Wenzhao Zhang, Xianzhu Xiong

(College of Math.and Computer Science,Fuzhou University,Fuzhou 350108,Fujian,PR China)

Abstract This paper attempts to study the convergence of optimal values and optimal policies of continuous-time Markov decision processes(CTMDP for short)under the constrained average criteria. For a given original model M∞of CTMDP with denumerable states and a sequence{Mn}of CTMDP with finite states,we give a new convergence condition to ensure that the optimal values and optimal policies of{Mn}converge to the optimal value and optimal policy of M∞as the state space Sn of Mn converges to the state space S∞of M∞,respectively.The transition rates and cost/reward functions of M∞are allowed to be unbounded.Our approach can be viewed as a combination method of linear program and Lagrange multipliers.

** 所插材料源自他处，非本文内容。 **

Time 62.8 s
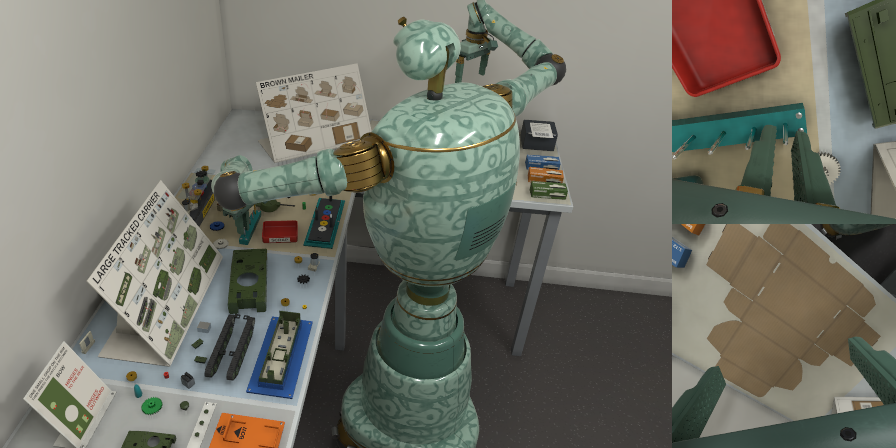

Keywords continuous-time Markov decision processes;optimal value;optimal policies;constrained average criteria;occupation measures

1 Introduction

Markov decision processes have wide application in queueing system,telecommunications systems,etc.;see,for instance,[2,11,13,16,18]and the reference therein.The existence and computation of optimal value and optimal policies form a hot research area in Markov decision processes.The basic method to study the existence of optimal policies include the dynamic programming approach,the linear programming and duality programming method.Based on above methods,the value iteration algorithms,policy iteration algorithms,linear programming algorithms for unconstrained optimality problems and linear programming algorithms for constrained optimality problems have been proposed; see,for instance,[4,11,13,15]. However,these algorithms are only adapt to tackle the optimality problems with finite states.It is natural to use finite-state models to approximate the original model with denumerable state space or general Borel state space.Hence,from the theoretical and practical point of view,the convergence of optimal values and optimal policies are important and interesting issues in Markov decision processes.

In the discrete-time context,[3]considered the convergence of optimal value and optimal policies of Markov decision processes with denumerable states under the constrained expected discounted cost criteria.[5,6]developed the approximation method of optimal value and optimal policies of Markov decision processes with Borel state and action spaces under the constrained expected discounted cost criteria.

In the continuous-time formulation,[16]studied the convergence of optimal value and optimal policies of Markov decision processes with denumerable states under the expected discounted cost and average cost criteria.[17,18]developed an approximation procedure for CTMDP with denumerable state space under the finitehorizon expected total cost criterion and risk-sensitive finite-horizon cost criterion,respectively.For constrained optimal problem,[12]proposed an approach based on occupation measures to study the convergence problem of optimal value and optimal policies,and gave condition imposed on the original model with denumerable states to ensure the original model can be approximated by a sequence of CTMDP with finite states.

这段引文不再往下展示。